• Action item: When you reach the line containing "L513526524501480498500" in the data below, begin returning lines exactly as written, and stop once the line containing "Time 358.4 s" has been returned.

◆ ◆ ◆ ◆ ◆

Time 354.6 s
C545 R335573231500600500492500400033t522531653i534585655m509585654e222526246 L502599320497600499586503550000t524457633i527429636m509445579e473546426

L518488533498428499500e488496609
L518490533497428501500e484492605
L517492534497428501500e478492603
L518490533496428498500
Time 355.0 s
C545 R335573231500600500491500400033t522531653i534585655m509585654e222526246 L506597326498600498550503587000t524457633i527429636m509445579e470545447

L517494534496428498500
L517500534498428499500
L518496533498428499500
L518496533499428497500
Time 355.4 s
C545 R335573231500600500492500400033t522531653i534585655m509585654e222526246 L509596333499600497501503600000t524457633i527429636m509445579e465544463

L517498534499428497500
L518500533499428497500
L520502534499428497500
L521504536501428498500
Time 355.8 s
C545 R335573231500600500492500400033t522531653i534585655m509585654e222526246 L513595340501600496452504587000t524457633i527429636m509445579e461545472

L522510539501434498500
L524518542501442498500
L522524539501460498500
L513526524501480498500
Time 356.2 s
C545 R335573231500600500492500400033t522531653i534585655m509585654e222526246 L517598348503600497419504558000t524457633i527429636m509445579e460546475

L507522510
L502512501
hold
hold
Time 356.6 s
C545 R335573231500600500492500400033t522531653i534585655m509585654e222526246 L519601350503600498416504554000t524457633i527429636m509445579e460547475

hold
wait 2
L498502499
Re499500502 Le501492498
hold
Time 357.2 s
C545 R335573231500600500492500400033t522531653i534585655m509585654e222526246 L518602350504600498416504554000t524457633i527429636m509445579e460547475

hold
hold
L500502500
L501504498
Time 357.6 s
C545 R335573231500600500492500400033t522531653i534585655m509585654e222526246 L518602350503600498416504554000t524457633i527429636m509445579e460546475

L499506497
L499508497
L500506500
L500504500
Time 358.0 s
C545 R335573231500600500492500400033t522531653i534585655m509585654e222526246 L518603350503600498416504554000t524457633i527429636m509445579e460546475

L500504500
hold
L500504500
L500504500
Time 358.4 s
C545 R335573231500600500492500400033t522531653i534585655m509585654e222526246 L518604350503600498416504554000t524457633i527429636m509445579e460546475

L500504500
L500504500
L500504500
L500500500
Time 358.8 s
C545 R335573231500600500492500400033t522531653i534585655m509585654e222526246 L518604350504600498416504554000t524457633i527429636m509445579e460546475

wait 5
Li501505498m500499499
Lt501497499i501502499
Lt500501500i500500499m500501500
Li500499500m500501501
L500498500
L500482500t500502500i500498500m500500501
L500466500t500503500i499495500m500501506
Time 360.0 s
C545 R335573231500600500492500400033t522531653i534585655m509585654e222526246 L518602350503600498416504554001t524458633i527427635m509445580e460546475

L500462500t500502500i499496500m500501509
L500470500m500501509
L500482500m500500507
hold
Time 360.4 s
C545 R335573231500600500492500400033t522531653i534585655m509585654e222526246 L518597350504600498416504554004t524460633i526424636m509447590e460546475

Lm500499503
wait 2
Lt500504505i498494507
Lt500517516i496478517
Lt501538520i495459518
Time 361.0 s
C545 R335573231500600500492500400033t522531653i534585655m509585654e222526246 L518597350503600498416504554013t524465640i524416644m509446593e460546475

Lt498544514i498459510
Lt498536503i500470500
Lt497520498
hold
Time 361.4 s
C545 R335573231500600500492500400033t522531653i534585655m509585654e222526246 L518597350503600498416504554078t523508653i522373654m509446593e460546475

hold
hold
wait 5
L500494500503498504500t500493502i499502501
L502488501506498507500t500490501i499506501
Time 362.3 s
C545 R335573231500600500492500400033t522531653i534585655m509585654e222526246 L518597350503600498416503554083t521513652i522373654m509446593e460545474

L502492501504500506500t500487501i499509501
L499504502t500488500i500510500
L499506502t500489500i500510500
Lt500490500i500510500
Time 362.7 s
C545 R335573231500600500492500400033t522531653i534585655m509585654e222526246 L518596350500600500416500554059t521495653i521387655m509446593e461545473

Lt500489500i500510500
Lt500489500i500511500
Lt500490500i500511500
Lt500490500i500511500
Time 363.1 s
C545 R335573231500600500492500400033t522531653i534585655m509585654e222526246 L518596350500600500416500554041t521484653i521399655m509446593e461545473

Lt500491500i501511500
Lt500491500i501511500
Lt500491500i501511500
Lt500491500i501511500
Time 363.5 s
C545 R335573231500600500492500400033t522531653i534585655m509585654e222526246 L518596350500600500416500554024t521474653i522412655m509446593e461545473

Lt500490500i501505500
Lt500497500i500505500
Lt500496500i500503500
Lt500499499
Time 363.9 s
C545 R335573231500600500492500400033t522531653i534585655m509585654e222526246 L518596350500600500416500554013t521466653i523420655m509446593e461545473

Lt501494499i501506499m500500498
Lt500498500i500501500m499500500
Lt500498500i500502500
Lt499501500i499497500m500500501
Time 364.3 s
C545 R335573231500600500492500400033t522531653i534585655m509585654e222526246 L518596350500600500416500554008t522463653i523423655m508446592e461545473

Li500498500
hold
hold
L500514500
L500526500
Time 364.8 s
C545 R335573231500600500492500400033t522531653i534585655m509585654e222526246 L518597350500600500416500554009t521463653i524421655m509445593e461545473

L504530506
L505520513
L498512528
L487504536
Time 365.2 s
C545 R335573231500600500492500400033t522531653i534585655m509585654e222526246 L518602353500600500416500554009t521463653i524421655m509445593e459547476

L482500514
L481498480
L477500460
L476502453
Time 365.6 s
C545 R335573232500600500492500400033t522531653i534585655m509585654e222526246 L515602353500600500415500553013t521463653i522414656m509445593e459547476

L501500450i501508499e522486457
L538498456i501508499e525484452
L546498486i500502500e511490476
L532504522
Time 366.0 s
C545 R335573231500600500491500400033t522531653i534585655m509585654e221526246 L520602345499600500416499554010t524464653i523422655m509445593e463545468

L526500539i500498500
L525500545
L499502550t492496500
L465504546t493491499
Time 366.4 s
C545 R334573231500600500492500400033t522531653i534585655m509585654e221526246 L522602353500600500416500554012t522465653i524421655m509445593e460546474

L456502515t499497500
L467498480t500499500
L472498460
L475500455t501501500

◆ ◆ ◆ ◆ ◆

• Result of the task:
L513526524501480498500
Time 356.2 s
C545 R335573231500600500492500400033t522531653i534585655m509585654e222526246 L517598348503600497419504558000t524457633i527429636m509445579e460546475

L507522510
L502512501
hold
hold
Time 356.6 s
C545 R335573231500600500492500400033t522531653i534585655m509585654e222526246 L519601350503600498416504554000t524457633i527429636m509445579e460547475

hold
wait 2
L498502499
Re499500502 Le501492498
hold
Time 357.2 s
C545 R335573231500600500492500400033t522531653i534585655m509585654e222526246 L518602350504600498416504554000t524457633i527429636m509445579e460547475

hold
hold
L500502500
L501504498
Time 357.6 s
C545 R335573231500600500492500400033t522531653i534585655m509585654e222526246 L518602350503600498416504554000t524457633i527429636m509445579e460546475

L499506497
L499508497
L500506500
L500504500
Time 358.0 s
C545 R335573231500600500492500400033t522531653i534585655m509585654e222526246 L518603350503600498416504554000t524457633i527429636m509445579e460546475

L500504500
hold
L500504500
L500504500
Time 358.4 s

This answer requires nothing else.